The British Rail Class 129 was a class of single car diesel multiple units (DMU) built in 1955 for British Rail. Only three were built by Cravens and were introduced in 1958. The class was built for parcels traffic like the Class 128. One unit (55997) survived into departmental service being named 'Hydra'. The driving ends of a Class 129 car bore a visible similarity to that of the Class 105, also built by Cravens.

==Fleet list==

Table of orders and numbers
| Lot No. | Type | Diagram | Qty | Fleet numbers | Notes |
|---|---|---|---|---|---|
| 30418 | Non-ganwayed Motor Parcel Van | 531 | 3 | M55997–55999 |  |

==Departmental Usage==

One unit, M55997, was converted as a test bed for hydrostatic drive in 1980, was renumbered RDB 975385, and named Laboratory 9 ‘Hydra’.

It was fitted hydrostatic transmission having the normal Leyland Motors 680 six-cylinder engine driving two Bosch Rexroth Hydramatic axial piston pumps.
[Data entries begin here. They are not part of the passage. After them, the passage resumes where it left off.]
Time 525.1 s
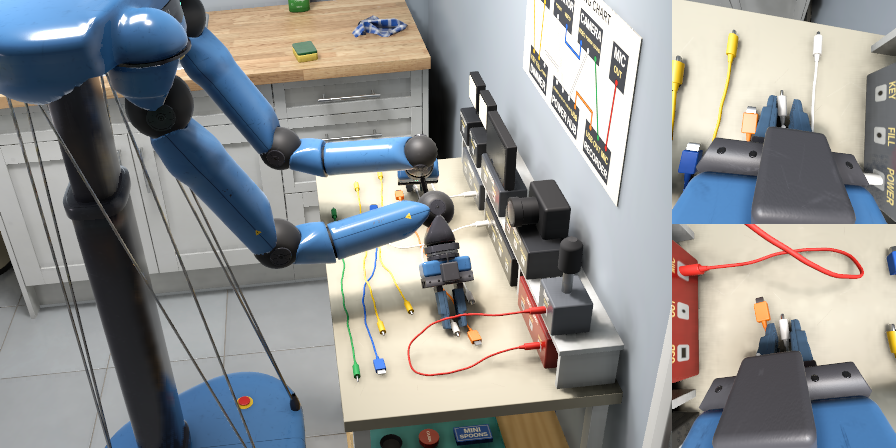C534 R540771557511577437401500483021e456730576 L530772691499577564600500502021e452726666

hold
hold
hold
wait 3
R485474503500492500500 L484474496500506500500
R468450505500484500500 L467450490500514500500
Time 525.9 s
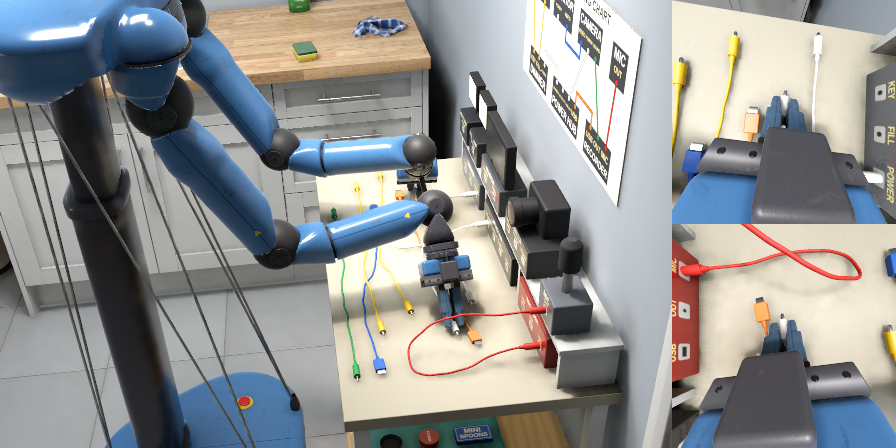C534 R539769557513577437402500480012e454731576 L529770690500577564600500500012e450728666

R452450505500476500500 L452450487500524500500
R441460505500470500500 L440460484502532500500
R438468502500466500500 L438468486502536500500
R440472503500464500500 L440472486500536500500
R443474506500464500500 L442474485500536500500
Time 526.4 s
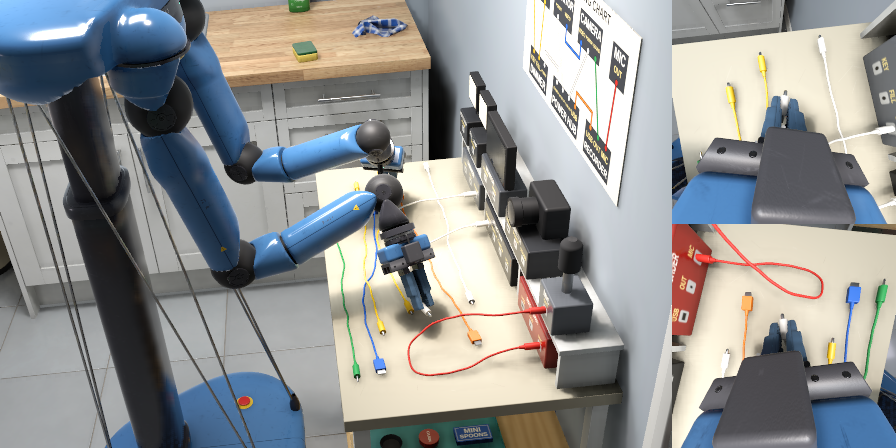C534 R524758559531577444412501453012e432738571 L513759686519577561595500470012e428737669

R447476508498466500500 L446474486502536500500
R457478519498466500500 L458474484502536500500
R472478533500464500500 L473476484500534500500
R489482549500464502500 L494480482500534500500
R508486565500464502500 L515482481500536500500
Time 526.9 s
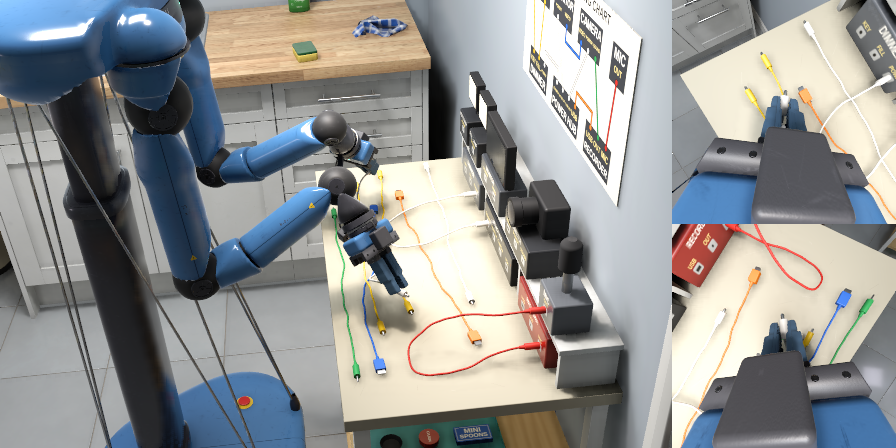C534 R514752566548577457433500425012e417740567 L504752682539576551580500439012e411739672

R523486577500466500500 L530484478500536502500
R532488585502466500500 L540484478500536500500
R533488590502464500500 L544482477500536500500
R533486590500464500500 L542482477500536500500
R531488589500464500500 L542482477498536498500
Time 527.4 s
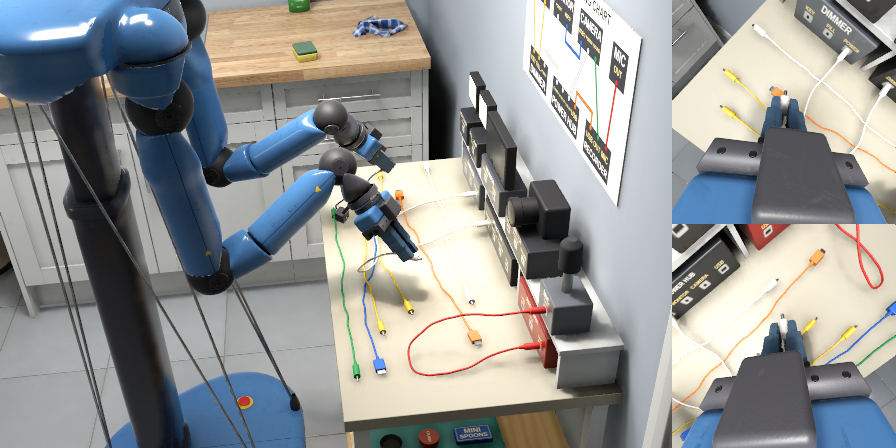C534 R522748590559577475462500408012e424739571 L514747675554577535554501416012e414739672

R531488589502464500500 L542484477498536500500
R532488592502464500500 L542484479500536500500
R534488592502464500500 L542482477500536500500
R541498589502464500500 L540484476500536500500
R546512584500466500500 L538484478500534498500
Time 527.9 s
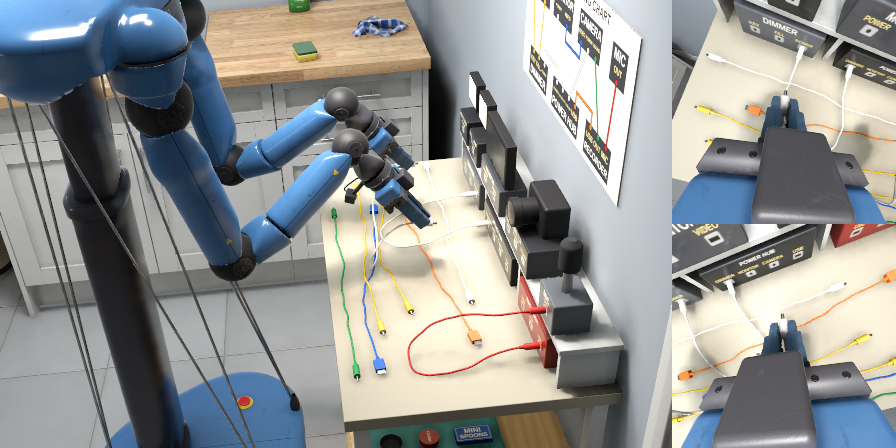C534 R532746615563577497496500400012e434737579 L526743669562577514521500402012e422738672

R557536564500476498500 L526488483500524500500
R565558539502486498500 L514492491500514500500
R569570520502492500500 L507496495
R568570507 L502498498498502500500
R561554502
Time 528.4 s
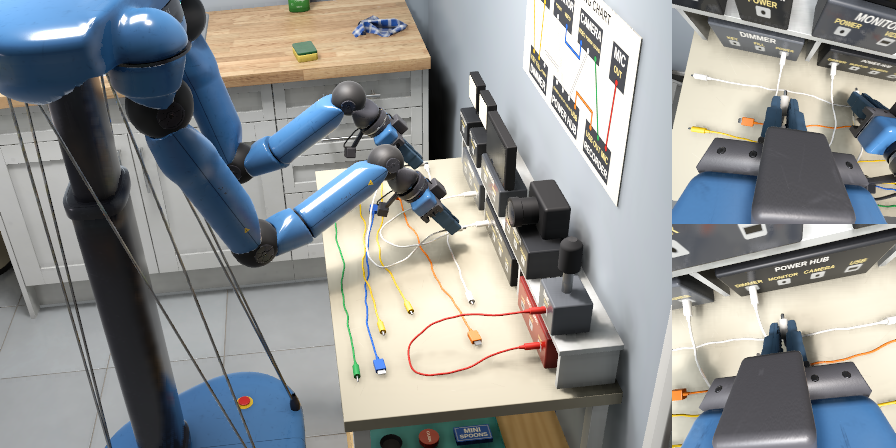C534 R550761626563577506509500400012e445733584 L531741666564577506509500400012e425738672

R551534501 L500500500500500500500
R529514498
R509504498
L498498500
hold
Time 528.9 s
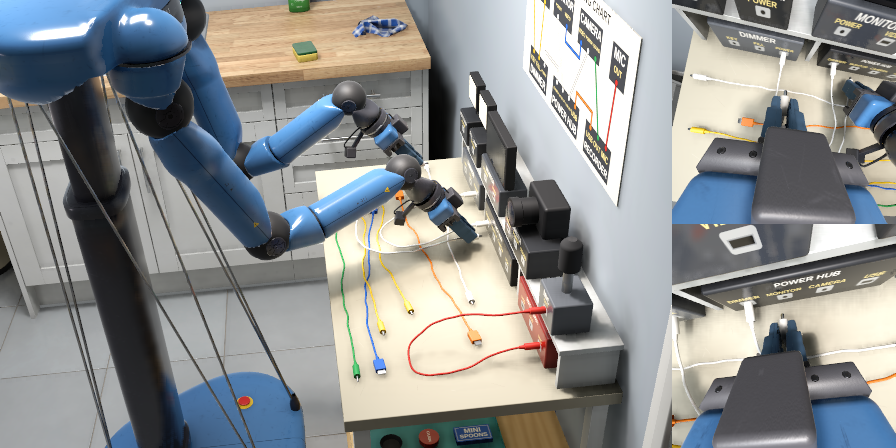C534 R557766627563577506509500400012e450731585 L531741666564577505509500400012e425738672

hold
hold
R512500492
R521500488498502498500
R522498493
Each pump supplied fluid to a Volvo fixed displacement compact axle-end motor which drove the axle directly. The maximum system pressure was in the order of 400 bar.

This arrangement was only fitted to one bogie, the other one retaining its normal drive but with the cardan shaft disconnected.

The unit was finally withdrawn in January 1986 and scrapped in August that year by Vic Berry at Leicester.